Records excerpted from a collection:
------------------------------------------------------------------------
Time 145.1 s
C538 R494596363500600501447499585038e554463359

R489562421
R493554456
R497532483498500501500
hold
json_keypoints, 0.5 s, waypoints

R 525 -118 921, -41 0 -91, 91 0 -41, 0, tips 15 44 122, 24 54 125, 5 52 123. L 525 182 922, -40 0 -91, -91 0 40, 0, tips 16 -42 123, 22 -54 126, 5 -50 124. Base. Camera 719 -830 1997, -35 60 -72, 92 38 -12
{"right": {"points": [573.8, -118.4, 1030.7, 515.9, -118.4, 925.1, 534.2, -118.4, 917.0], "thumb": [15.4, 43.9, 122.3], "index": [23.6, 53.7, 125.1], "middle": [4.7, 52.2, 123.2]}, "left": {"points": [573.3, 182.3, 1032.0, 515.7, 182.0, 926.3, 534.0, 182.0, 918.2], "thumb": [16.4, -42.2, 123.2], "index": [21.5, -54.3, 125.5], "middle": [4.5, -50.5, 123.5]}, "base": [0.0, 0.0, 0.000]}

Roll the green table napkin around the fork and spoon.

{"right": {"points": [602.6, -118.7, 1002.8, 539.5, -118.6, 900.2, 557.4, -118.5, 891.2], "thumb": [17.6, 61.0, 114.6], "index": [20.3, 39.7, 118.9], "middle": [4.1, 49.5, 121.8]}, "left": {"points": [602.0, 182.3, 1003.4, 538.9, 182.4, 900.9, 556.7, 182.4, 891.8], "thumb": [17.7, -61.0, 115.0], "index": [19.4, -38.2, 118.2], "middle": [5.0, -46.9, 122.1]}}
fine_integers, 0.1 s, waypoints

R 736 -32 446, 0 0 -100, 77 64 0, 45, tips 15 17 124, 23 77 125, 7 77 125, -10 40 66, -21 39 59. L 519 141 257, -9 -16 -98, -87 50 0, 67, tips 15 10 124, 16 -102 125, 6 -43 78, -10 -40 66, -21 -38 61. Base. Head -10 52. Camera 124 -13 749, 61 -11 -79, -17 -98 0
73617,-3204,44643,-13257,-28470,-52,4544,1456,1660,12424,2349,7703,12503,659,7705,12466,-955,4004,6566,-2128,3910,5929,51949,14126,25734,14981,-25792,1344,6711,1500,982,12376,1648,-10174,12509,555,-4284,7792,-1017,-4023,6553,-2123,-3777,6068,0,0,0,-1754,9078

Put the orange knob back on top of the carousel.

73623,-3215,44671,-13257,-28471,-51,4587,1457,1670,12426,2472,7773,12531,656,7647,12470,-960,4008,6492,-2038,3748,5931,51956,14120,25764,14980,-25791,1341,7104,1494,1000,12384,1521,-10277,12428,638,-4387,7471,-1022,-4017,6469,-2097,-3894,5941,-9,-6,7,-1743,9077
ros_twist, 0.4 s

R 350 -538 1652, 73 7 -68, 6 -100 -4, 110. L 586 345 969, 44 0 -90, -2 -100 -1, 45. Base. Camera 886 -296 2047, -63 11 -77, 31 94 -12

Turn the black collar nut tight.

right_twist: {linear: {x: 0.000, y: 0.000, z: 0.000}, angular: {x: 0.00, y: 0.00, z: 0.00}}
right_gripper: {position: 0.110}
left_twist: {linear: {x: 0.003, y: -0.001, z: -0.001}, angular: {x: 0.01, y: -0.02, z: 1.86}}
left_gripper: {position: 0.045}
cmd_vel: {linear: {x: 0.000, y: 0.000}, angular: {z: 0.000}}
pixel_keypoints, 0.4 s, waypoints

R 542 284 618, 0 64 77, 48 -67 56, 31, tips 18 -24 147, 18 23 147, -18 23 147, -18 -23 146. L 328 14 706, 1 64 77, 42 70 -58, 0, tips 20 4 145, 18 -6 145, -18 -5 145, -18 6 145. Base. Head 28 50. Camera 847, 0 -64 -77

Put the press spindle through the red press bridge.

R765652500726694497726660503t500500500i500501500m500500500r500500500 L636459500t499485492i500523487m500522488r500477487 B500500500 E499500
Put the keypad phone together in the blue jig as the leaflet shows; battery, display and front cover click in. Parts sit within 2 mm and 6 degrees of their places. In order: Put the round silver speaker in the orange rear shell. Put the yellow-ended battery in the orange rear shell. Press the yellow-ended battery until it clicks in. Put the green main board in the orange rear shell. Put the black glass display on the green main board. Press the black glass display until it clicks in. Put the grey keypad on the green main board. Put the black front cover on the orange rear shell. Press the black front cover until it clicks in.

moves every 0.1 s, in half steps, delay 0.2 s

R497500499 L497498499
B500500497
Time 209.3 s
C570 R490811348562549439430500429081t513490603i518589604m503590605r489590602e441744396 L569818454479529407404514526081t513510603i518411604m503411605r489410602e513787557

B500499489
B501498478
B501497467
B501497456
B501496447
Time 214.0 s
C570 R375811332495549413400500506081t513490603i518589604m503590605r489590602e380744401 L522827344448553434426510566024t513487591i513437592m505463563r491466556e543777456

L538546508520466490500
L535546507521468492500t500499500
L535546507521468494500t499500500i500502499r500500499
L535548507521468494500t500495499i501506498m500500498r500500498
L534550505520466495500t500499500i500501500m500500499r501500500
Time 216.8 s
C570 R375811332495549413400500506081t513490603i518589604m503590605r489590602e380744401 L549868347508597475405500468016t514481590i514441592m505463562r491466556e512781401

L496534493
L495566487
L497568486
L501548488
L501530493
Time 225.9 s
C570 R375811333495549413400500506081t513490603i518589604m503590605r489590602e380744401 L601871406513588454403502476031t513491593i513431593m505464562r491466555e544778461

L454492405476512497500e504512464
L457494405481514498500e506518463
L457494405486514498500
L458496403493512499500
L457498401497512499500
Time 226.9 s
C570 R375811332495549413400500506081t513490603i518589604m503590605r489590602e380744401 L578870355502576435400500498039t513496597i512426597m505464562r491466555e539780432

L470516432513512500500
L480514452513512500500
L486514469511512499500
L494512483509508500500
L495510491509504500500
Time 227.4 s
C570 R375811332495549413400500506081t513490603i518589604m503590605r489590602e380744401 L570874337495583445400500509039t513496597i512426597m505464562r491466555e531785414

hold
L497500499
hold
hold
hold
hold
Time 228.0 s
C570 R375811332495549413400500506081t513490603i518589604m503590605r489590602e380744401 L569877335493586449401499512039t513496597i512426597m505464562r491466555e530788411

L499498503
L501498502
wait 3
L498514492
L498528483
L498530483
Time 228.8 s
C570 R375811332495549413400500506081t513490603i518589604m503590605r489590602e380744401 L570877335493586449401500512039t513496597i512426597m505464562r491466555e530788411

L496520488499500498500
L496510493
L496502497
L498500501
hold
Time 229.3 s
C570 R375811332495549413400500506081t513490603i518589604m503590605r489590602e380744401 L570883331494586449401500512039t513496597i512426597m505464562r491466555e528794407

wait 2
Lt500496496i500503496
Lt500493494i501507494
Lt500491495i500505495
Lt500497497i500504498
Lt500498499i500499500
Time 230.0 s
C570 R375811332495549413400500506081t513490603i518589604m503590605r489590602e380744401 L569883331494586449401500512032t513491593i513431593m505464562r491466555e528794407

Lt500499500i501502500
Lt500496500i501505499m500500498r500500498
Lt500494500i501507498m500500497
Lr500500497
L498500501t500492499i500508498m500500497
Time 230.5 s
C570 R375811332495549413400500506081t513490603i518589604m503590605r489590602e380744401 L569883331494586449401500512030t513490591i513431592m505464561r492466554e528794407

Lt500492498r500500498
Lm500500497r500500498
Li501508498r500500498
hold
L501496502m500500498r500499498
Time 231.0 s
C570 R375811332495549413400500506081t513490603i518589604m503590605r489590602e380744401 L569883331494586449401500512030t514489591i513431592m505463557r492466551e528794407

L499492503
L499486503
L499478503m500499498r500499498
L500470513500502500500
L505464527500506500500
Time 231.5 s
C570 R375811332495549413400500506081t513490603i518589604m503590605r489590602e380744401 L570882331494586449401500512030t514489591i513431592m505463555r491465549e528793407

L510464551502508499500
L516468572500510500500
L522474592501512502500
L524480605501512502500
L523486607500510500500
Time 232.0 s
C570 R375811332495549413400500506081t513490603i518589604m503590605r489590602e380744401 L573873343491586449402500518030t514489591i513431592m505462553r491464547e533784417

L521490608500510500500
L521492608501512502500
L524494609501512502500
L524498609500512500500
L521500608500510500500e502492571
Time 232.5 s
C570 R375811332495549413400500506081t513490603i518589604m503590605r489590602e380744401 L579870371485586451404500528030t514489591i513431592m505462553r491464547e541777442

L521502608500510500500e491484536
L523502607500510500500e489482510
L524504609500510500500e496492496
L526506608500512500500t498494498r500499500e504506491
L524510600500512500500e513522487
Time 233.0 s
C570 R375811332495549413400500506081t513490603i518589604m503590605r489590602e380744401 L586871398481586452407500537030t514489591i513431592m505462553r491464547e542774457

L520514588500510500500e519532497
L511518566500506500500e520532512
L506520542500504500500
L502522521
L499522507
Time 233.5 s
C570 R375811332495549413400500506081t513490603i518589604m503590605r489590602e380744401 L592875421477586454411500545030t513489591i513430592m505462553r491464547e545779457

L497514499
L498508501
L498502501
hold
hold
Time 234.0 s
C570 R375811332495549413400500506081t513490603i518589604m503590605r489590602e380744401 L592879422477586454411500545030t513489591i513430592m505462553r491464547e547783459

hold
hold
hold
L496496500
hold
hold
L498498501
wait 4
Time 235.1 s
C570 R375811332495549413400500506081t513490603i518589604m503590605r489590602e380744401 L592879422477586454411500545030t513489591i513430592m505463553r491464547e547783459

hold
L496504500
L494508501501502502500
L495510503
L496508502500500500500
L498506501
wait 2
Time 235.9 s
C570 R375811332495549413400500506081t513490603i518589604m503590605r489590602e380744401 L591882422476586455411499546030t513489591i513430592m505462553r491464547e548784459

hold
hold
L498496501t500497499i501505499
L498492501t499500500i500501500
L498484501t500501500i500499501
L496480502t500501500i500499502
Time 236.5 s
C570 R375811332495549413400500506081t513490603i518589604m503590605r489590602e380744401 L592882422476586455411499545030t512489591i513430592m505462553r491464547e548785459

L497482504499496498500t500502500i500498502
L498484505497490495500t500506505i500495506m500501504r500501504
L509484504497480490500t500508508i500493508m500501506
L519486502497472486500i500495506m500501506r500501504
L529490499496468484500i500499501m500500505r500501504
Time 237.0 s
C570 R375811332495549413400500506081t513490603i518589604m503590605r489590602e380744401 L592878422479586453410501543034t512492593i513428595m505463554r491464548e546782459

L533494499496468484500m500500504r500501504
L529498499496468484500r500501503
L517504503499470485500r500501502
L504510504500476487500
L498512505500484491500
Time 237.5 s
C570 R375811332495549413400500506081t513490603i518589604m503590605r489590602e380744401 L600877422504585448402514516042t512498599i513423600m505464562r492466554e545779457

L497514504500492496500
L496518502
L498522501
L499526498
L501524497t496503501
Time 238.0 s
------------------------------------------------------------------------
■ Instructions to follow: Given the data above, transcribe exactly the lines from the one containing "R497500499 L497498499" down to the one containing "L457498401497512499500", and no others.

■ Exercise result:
R497500499 L497498499
B500500497
Time 209.3 s
C570 R490811348562549439430500429081t513490603i518589604m503590605r489590602e441744396 L569818454479529407404514526081t513510603i518411604m503411605r489410602e513787557

B500499489
B501498478
B501497467
B501497456
B501496447
Time 214.0 s
C570 R375811332495549413400500506081t513490603i518589604m503590605r489590602e380744401 L522827344448553434426510566024t513487591i513437592m505463563r491466556e543777456

L538546508520466490500
L535546507521468492500t500499500
L535546507521468494500t499500500i500502499r500500499
L535548507521468494500t500495499i501506498m500500498r500500498
L534550505520466495500t500499500i500501500m500500499r501500500
Time 216.8 s
C570 R375811332495549413400500506081t513490603i518589604m503590605r489590602e380744401 L549868347508597475405500468016t514481590i514441592m505463562r491466556e512781401

L496534493
L495566487
L497568486
L501548488
L501530493
Time 225.9 s
C570 R375811333495549413400500506081t513490603i518589604m503590605r489590602e380744401 L601871406513588454403502476031t513491593i513431593m505464562r491466555e544778461

L454492405476512497500e504512464
L457494405481514498500e506518463
L457494405486514498500
L458496403493512499500
L457498401497512499500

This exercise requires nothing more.